Having recognized these misleading arguments that the ruling class uses to make people reject all violence, how exactly should we approach the issue of violence as we try to overthrow capitalism in America? The answer, in essence, is to apply pragmatism and careful calculation to when we decide it’s necessary to use violence. This article of course isn’t meant to be a piece of encouragement for socialists to go out and commit random acts of violence. And when leftist groups decide to use violence prematurely rather than first make the nonviolent steps to take power-such as the Weather Underground did with their hasty uses of offensive violence-they end up sabotaging their own cause. If you start trying to bomb buildings (as the Weather Underground did at one point) before you’ve built large revolutionary organizations or organized mass civil disobedience events, you’re not going to win power.
The impulse to enter into a class struggle by committing expressionistic acts of terrorism comes from the fallacious political strain that we Marxists often refer to as ultra-leftism. Unlike Marxist-Leninists, who’ve backed the strategic and well-organized armed struggles in South Africa and used military force to defend communist countries, ultra-leftists tend to use violence in the times and places where it hurts them. What makes Marxist-Leninists effective is their class education and their coherent strategy for taking power.
Amid rising danger of white nationalist violence and police state crackdown, the American left is increasingly turning to organizations like the Socialist Rifle Association for guidance on how to arm itself for self-defense.

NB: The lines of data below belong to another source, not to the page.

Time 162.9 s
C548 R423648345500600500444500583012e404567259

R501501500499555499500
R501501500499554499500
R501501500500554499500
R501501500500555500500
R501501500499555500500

This is good, but it needs to be coupled with an effort to get these armed and politically active people educated about how to overthrow capitalism. The Marxist Burkina Faso leader Thomas Sankara said that “A soldier without any political or ideological training is a potential criminal,” and this must be applied to how we approach building on the country’s existing presence of armed leftist forces.
We must make social democrats aware of the fact that capitalism can’t be reformed, and that the only path to liberation for the Western world and the victims of colonialism is global socialist revolution. We must counteract the anarchist claim that capitalism can be defeated without first building revolutionary states. We must defeat the imperialist propaganda that’s used to demonize decolonized socialist countries like Venezuela, China and the DPRK, which deserve the solidarity of global socialists as they resist imperialist aggression. These efforts at fighting bourgeois propaganda are crucial for building an anti-capitalist movement that’s unified, and that will act in an intelligent and strategic way.
This is because educating the proletariat about where their allegiances should lie is ultimately just as important as educating them about the need for defending themselves against the violence of the capitalist class. Any violence that the revolutionaries engage in must be done with tact and restraint, which are practices that the capitalist state seeks to steer its opponents away from. A recklessly violent revolutionary can be handily dealt with by the state’s security forces. But an organized group of ideologically equipped socialists who won’t use their arms until they need to is a serious threat to the power structure.